Post by dfhtextpipe »

The Sort filter is described as:
The sort type controls the method by which items are sorted. The available options are:
· ANSI sort (case insensitive)
· ANSI sort (case sensitive) - faster than case insensitive as no case-mapping is performed
· ASCII sort (case insensitive)
· ASCII sort (case sensitive) - faster than case insensitive as no case-mapping is performed
· Numeric sort
· Sort by length of line
It doesn't support sorting of UTF-8 text.

On the other hand, I regularly use the Count Duplicate Lines filter, and find that it handles UTF-8 text quite happily, and that the output is Sorted.

So why not improve the Sort filter using the code underlying the Count Duplicate Lines filter?

Please!

David
David
User avatar
DataMystic Support
Site Admin
Posts: 2227
Joined: Mon Jun 30, 2003 12:32 pm
Location: Melbourne, Australia
Contact:

Re: Improve the Sort filter

Post by DataMystic Support »

Hi David,

That is really strange, because they both use the same underlying list to do comparisons.

Do you have a set of test files and filters that you could share with me?

Thanks,

Simon
dfhtextpipe
Posts: 987
Joined: Sun Dec 09, 2007 2:49 am
Location: UK

Re: Improve the Sort filter

Post by dfhtextpipe »

I'll get back to you with some test files.

Remind me in a week if I forget, please.

David
David
User avatar
DataMystic Support
Site Admin
Posts: 2227
Joined: Mon Jun 30, 2003 12:32 pm
Location: Melbourne, Australia
Contact:

Re: Improve the Sort filter

Post by DataMystic Support »

Will do!
dfhtextpipe
Posts: 987
Joined: Sun Dec 09, 2007 2:49 am
Location: UK

Re: Improve the Sort filter

Post by dfhtextpipe »

The Sort filter (ANSI case senstive selected) and the Count Duplicate Lines filter give identical results
(once the count column has been removed)

However, neither filter is good at sorting Unicode text files.

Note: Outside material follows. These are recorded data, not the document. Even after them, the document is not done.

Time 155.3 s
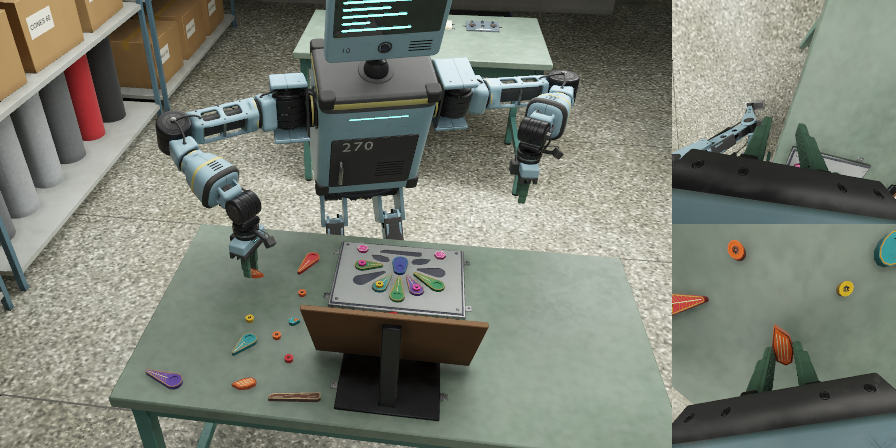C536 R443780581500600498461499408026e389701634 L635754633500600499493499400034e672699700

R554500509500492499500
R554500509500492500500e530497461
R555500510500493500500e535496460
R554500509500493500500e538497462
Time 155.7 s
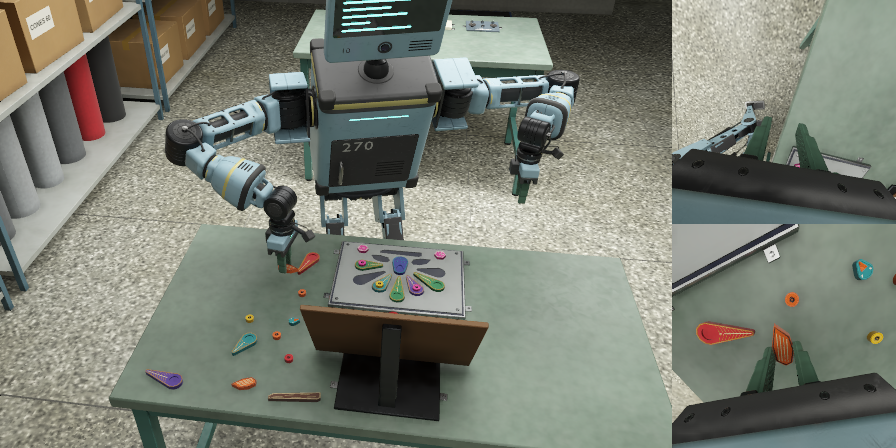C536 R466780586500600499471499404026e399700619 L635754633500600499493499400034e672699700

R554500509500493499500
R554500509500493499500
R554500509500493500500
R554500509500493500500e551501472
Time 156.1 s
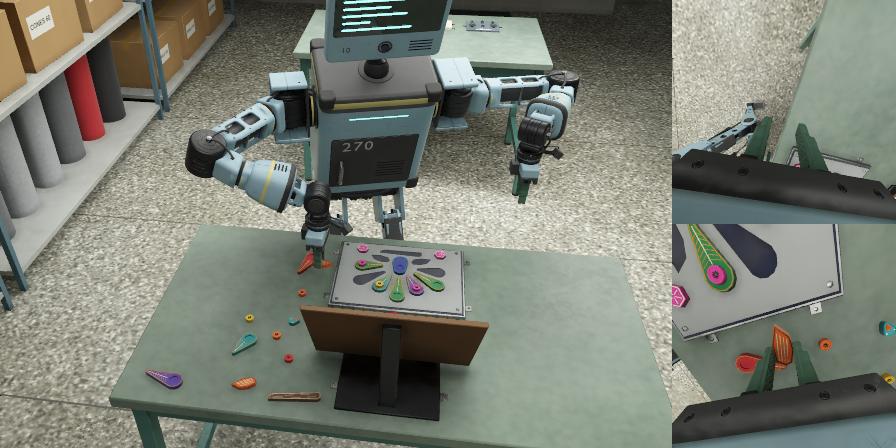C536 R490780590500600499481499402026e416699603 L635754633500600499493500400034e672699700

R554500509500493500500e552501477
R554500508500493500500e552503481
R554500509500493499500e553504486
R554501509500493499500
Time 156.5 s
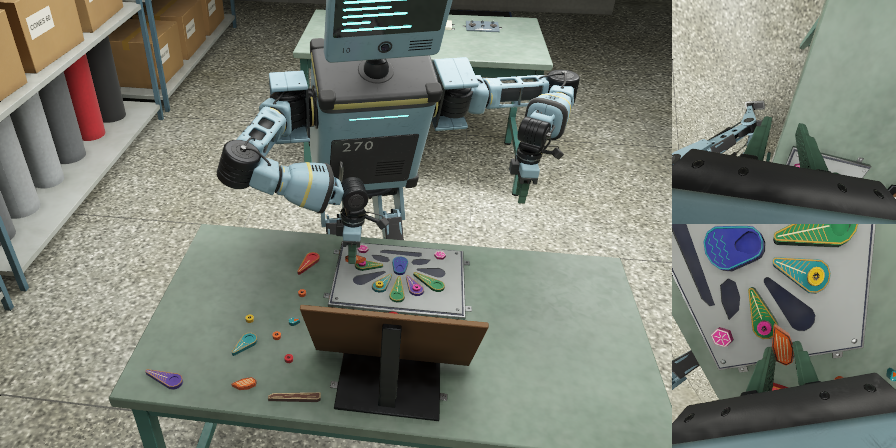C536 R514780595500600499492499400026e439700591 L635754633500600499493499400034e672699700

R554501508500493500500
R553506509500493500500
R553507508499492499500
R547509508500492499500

Worse than that, the Count Duplicate Lines filter Help page doesn't inform users of its sort limitations.
At least the Sort filter shows what are the nine available options in the drop down selector.

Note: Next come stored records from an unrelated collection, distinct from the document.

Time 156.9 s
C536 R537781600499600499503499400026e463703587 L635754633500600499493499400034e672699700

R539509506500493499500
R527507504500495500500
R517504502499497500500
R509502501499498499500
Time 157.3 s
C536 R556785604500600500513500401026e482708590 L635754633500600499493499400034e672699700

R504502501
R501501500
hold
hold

What's really needed (IMHO) is a Sort filter that provides the following further options:
  • UCA = Unicode collation algorithm
    CLDR = Common Locale Data Repository
    EOR = European Ordering Rules
In addition, it would be very useful to provide custom sort method for some scripts, such as Unicode Hebrew with accents and points.
For another slant on this in particular, see https://github.com/ninjaaron/ivsort.py

Unicode text sorts should be applicable for both UTF-8 and UTF-16LE input data.
i.e. One shouldn't have to convert UTF-8 to UTF-16 before doin the sort.

Best regards,

David
David
Post Reply